With a flourish worthy of the best Jesuits, internally GSK and other companies apply exactly the approach advocated by the Federal Judicial Manual when assessing whether Paxil has caused a birth defect or suicide, but even after deciding in private their drug is guilty, in public they insist there is no absolutely no evidence that their drug has caused a problem.
This can even leave GSK personnel stating in public that they are not aware of a single side effect that is caused by Paxil or likely any of their drugs. See Burn in Hell.
The US Supreme Court has weighed in on this question and decided that GSK’s model is wrong. People have a right to make up their own minds as to what an adverse event profile means. The only people who have this right at the moment though are investors. Patients and doctors have no rights – at least not established.
Church of GSKology
GSK have applied to be treated as engaged in Science. They say that what they do has all the features of Science – clinical trials, peer reviewed publications.

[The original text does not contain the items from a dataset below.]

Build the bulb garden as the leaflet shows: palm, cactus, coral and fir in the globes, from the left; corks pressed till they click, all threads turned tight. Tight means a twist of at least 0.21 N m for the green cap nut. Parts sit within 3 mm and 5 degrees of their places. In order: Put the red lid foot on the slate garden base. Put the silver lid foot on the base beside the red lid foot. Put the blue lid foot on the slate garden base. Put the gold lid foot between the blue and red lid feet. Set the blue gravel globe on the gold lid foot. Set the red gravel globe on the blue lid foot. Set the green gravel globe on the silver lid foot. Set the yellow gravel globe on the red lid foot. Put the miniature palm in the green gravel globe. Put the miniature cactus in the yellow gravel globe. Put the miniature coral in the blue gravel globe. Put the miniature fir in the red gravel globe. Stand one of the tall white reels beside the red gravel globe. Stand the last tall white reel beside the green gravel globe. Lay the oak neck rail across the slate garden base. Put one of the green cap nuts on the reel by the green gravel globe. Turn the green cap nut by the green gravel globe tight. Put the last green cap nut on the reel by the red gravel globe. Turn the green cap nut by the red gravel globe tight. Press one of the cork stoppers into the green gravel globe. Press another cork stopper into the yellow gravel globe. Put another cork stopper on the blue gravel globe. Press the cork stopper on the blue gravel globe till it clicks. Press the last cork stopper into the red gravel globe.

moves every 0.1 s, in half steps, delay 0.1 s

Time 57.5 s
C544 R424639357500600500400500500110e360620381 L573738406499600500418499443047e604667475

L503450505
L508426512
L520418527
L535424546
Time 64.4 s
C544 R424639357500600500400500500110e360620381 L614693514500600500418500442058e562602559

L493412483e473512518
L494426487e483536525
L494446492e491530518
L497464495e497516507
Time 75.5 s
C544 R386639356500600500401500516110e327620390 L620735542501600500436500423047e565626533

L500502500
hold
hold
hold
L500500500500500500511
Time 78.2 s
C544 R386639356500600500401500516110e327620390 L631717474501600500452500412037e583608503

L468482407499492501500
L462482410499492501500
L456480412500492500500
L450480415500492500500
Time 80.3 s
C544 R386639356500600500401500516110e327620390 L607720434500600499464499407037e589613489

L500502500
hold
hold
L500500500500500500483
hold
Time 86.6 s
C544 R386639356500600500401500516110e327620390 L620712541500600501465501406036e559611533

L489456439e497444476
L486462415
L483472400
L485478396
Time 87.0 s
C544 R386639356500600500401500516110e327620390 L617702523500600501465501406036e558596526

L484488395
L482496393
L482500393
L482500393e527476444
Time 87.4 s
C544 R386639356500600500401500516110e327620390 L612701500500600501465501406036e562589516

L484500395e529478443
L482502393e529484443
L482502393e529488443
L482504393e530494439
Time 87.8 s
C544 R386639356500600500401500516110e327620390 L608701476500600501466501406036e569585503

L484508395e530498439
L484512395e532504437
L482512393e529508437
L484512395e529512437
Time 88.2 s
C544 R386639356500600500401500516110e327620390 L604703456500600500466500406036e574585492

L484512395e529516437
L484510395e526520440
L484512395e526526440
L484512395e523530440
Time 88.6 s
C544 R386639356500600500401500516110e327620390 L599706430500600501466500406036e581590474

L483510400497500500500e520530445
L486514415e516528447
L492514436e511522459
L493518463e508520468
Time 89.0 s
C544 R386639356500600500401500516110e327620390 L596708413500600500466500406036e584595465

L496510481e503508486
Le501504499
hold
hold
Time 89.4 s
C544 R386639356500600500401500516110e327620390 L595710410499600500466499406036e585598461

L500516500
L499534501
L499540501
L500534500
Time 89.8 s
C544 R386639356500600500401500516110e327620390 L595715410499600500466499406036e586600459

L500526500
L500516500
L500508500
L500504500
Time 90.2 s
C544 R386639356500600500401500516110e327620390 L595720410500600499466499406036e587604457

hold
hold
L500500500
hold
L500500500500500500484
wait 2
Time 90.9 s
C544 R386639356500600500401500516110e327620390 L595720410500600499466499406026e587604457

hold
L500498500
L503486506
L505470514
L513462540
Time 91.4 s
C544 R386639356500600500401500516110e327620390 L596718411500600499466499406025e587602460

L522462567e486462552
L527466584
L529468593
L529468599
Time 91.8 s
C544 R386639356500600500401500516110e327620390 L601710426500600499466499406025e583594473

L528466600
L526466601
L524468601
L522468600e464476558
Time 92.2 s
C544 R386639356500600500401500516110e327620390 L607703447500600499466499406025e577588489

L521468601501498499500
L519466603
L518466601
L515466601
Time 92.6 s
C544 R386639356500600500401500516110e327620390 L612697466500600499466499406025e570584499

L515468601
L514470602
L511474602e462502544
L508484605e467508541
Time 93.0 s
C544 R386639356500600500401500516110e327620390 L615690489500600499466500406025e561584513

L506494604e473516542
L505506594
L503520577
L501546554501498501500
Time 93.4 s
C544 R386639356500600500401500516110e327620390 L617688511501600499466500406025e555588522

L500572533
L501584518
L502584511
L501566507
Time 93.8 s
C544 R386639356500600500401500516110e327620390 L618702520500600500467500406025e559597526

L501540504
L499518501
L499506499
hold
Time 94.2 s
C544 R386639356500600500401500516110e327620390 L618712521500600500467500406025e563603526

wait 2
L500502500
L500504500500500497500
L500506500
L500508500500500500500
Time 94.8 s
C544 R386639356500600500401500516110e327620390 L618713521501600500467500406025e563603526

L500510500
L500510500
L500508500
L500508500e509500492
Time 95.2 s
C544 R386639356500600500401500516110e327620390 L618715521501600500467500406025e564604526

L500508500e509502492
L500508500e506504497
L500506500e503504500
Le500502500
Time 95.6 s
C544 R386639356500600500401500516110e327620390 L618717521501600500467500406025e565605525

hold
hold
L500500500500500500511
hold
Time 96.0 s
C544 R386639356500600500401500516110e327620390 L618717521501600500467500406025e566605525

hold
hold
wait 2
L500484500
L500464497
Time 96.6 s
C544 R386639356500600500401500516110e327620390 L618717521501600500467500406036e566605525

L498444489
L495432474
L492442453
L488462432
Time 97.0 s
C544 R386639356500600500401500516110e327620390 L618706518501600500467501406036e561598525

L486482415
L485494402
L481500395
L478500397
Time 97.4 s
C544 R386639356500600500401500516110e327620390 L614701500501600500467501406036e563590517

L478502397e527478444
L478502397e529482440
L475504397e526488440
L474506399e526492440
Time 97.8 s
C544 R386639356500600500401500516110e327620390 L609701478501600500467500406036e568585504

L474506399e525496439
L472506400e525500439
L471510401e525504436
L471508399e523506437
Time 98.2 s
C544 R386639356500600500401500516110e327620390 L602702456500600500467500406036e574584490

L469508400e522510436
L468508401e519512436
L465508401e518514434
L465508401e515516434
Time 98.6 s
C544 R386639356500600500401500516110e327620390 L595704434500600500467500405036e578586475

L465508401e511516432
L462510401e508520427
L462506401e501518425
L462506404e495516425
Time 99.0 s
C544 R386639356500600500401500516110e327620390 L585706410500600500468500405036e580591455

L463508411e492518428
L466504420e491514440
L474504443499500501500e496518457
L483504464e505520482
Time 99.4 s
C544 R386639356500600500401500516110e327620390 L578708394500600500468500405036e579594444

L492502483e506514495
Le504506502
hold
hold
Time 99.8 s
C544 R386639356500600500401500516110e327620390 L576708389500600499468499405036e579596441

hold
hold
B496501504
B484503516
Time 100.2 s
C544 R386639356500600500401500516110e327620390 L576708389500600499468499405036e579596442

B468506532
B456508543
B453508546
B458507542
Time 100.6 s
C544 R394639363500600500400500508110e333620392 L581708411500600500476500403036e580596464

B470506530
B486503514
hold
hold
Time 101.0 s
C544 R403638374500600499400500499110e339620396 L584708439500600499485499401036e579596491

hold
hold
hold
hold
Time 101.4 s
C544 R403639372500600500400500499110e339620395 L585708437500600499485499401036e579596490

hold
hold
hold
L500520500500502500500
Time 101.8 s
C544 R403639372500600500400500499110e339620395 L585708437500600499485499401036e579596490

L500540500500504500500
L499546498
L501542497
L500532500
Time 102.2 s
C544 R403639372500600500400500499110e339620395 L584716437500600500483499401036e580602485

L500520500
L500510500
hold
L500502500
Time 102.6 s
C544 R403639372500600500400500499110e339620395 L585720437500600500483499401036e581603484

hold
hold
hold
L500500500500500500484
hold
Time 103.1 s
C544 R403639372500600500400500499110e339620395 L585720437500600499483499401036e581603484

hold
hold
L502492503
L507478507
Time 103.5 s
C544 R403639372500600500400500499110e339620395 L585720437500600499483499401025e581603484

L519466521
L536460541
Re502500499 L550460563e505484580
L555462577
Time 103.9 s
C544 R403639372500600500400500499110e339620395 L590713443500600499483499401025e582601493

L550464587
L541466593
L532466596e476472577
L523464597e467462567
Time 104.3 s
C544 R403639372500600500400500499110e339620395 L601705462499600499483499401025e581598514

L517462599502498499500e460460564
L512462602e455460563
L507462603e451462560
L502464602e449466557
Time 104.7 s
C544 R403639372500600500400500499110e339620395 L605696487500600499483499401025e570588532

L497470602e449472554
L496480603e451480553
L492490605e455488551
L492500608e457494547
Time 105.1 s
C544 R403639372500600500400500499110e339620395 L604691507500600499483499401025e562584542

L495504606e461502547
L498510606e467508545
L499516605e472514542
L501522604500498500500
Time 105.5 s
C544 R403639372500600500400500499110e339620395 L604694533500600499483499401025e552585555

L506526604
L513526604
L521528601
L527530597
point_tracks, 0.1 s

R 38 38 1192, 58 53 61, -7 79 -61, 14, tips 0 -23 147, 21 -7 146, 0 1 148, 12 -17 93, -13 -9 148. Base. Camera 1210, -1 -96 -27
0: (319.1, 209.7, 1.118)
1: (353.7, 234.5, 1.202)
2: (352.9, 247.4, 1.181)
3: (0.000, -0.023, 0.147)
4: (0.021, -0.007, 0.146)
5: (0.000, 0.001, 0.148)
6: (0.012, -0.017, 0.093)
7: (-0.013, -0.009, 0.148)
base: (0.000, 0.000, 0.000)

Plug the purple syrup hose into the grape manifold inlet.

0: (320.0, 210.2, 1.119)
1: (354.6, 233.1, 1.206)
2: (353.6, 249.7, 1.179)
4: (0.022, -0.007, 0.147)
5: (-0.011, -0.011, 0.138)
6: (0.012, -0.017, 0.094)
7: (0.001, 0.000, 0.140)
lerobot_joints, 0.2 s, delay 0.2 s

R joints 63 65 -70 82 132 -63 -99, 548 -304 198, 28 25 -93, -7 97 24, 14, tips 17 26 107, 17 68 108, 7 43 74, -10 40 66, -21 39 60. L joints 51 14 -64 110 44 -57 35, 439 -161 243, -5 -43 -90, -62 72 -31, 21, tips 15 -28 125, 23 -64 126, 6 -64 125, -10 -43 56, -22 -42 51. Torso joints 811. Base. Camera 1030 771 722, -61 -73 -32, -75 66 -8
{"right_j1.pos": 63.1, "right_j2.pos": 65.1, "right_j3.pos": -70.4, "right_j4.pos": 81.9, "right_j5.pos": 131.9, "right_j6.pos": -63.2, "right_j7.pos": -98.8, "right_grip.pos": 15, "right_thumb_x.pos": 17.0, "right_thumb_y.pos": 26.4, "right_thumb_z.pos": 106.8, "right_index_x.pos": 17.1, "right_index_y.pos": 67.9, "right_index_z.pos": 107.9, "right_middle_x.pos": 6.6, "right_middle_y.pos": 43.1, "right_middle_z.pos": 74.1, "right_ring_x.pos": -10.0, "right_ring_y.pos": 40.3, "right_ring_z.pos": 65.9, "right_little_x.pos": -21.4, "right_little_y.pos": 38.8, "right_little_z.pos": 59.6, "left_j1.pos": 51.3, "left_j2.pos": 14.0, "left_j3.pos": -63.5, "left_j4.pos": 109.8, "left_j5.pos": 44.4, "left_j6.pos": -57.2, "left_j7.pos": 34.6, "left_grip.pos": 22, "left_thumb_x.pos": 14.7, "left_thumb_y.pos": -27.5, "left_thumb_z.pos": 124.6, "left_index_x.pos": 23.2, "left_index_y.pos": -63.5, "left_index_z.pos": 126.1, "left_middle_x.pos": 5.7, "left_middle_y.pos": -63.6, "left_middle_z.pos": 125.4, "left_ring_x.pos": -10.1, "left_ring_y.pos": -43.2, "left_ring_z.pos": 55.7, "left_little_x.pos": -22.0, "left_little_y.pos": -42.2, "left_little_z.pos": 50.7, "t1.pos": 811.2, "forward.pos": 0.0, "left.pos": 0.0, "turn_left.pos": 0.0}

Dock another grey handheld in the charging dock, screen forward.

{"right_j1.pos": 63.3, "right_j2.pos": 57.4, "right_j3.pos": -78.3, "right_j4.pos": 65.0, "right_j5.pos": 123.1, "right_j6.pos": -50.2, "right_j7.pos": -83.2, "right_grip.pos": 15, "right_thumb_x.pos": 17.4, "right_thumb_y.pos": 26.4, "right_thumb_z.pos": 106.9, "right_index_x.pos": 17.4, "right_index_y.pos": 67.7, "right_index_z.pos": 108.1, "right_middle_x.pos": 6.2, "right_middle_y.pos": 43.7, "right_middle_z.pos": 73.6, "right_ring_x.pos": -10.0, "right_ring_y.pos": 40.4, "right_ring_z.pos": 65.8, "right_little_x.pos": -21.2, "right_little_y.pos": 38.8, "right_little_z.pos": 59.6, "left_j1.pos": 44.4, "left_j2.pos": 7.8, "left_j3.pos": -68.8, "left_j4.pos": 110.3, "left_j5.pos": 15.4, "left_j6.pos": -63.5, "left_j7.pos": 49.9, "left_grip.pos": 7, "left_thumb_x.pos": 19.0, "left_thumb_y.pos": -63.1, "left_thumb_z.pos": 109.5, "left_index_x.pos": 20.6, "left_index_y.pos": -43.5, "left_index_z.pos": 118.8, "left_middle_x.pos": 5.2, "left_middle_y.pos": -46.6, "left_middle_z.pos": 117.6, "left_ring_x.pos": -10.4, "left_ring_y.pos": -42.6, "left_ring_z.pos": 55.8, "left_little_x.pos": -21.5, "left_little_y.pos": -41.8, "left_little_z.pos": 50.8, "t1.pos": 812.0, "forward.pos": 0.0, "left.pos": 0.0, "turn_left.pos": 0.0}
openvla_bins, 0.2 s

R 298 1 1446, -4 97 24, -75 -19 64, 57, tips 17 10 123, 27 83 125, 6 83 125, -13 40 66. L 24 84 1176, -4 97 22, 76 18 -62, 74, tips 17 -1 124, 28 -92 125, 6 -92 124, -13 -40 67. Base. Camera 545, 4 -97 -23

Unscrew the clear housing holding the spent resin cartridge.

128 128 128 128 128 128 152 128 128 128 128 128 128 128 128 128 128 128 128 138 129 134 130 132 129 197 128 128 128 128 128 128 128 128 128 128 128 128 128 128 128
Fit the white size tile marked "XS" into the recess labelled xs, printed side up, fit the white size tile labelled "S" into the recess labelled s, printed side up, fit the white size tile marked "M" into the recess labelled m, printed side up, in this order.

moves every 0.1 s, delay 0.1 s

Ideally the Courts would decide that rather than being a Science they are a Church – they operate a system that requires belief without evidence. There is less doubt that their publications are ghost-written than the Bible is.
While they have people with great public relations skills like James Shannon who say all the right things in public, like the Catholic Church GSK appear to operate an Opus Dei like arm which enables them to place their people close to heart of Britain’s regulator the MHRA and other bodies. They are close to being the Established Church in England.
In the face of abuse, GSK make a big deal about apparent reform but the Rev Whitt described the mechanism GSK have put in place perfectly: “Access to these files will be within my control, and limited only to what is necessary for a Responsible research proposal.”
Waiting for a Frances?
When it comes to reform it seems Andrew is a Ben not a Frankie.
We need some Martin Sixsmith or Dan Brown to write a book and make a movie on the lines of The Lost Child of Philomena Lee.
Don’t hold your breath. GSK are a lot scarier than the Catholic Church.